The mouse and keyboard controls in the Prepare to Die edition are a war crime. Losing the gentle acceleration of analog movement would have been bad enough, but the mouse doesn't control the camera so much as wrestle it around on a rubber leash. Meanwhile, the GUI's adaption to the keyboard is just awkward. All told, you could be playing on an emulator. If you don't own a pad but somehow end up with Dark Souls running on your PC, remove the power cable from the back with a barge pole.

But if you do own a pad, and quickly grab this 80Kb fan hotpix, which unlocks the game's resolution from 1024x720, you'll be able to enjoy the definitive edition of Dark Souls until the Artorias of the Abyss DLC arrives for consoles this winter. That content's packed in the PC version for free, and we're pleased to announce that it's... fine. It's just fine.

The best thing we can say is that it's not ungenerous.
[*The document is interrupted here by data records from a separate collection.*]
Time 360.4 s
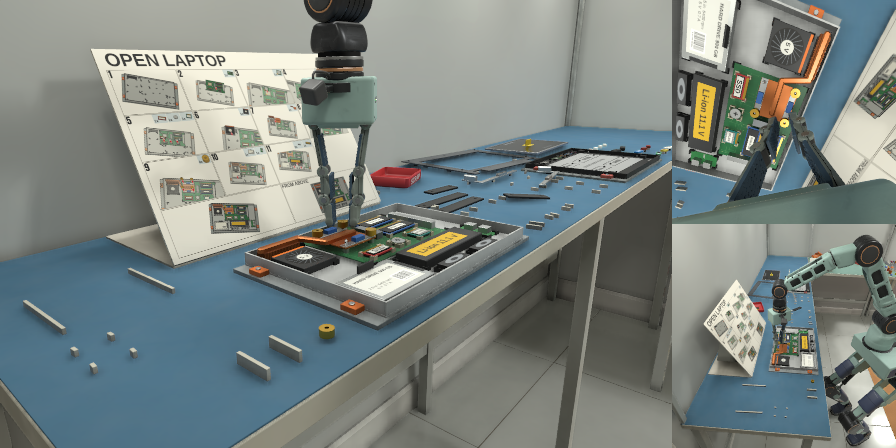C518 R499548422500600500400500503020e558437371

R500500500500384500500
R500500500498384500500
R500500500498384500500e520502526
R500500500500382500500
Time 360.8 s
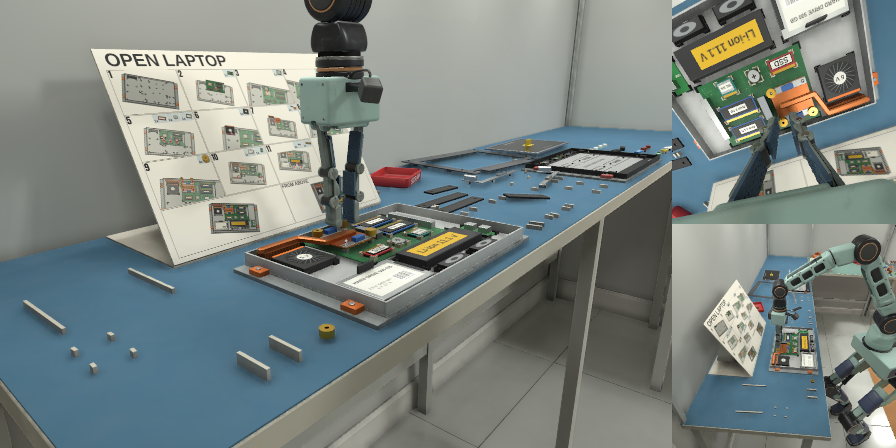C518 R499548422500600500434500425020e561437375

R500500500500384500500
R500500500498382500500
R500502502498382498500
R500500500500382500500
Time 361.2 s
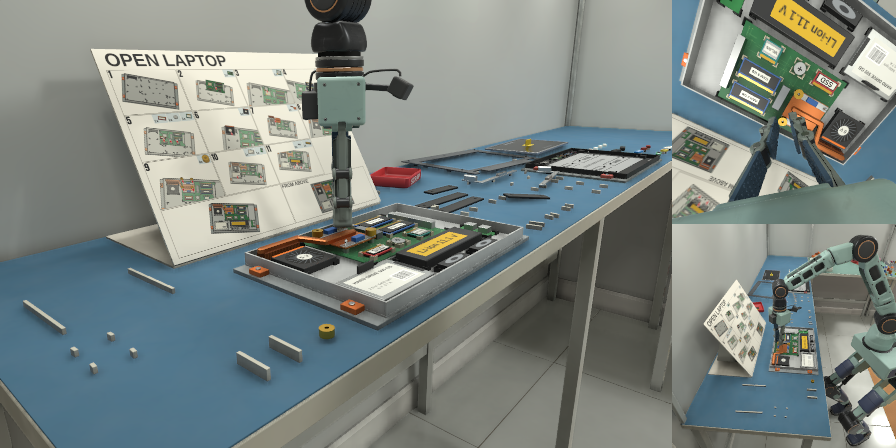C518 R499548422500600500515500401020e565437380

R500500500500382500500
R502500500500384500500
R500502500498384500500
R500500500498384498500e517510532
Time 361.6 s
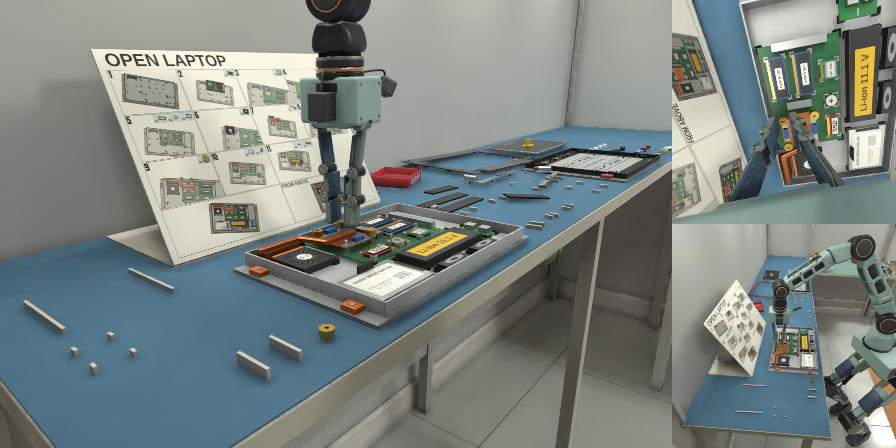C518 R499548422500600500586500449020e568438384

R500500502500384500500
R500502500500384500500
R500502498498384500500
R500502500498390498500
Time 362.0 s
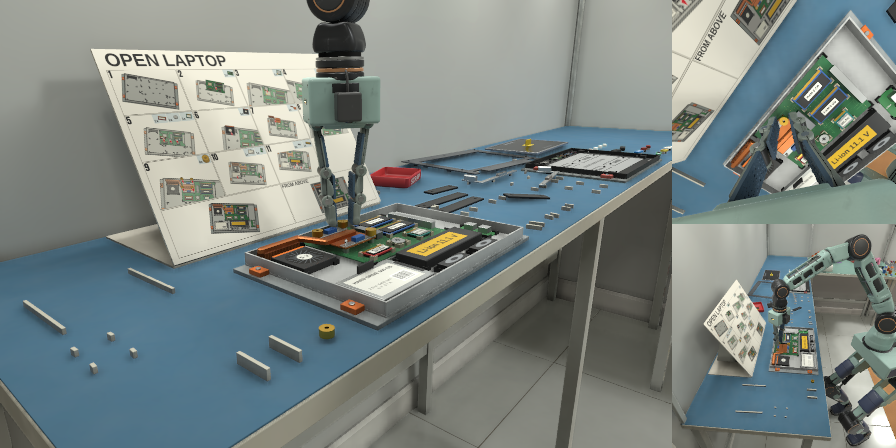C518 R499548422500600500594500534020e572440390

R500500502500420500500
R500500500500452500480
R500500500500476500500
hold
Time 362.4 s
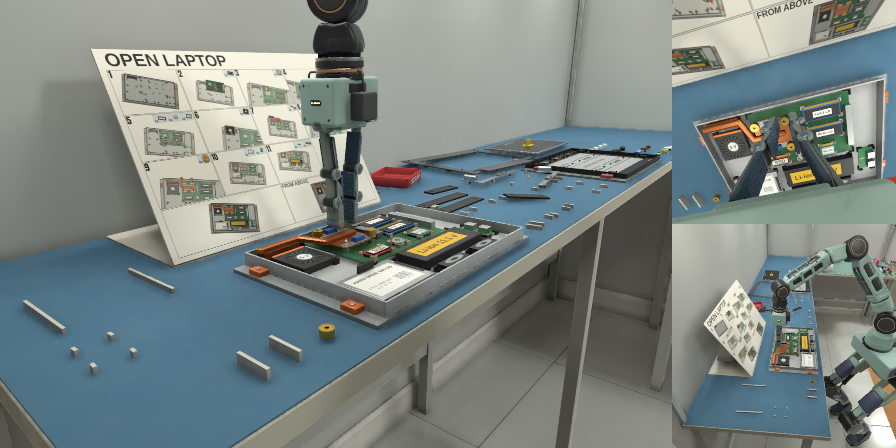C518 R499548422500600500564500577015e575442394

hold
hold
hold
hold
It's three whole new areas for you to plunge through like a nervous knife, each packed with the epic bosses, new items, new spells and unsettling NPCs that you've come to expect during the rest of the game (Artorias of the Abyss is, sadly, squirreled away towards very end of Dark Souls).

You'll cut off the tail of a chimera to use as a whip. You'll descend deeper than you've ever been before. But throughout, there's the niggling sense that this wasn't the work of the entire From Software team.

This being DLC that's basically a given, but it shouldn't feel that way. The first new area, Royal Woods, repurposes a ton of art assets from Dark Souls' other trembling forest of Darkroot Garden. The next area, Oolacile Township, is a definite high point – a cluster of slumped towers you have to pick your way down – but it fails to surprise in the way that Dark Souls' best areas do. Finally, the Chasm of the Abyss itself is as barren, rather than as bleak, as the name implies. All of that said, of the four new bosses, the duel with the disturbingly fast Knight Artorias is my new favourite of any Souls game. Good luck with that.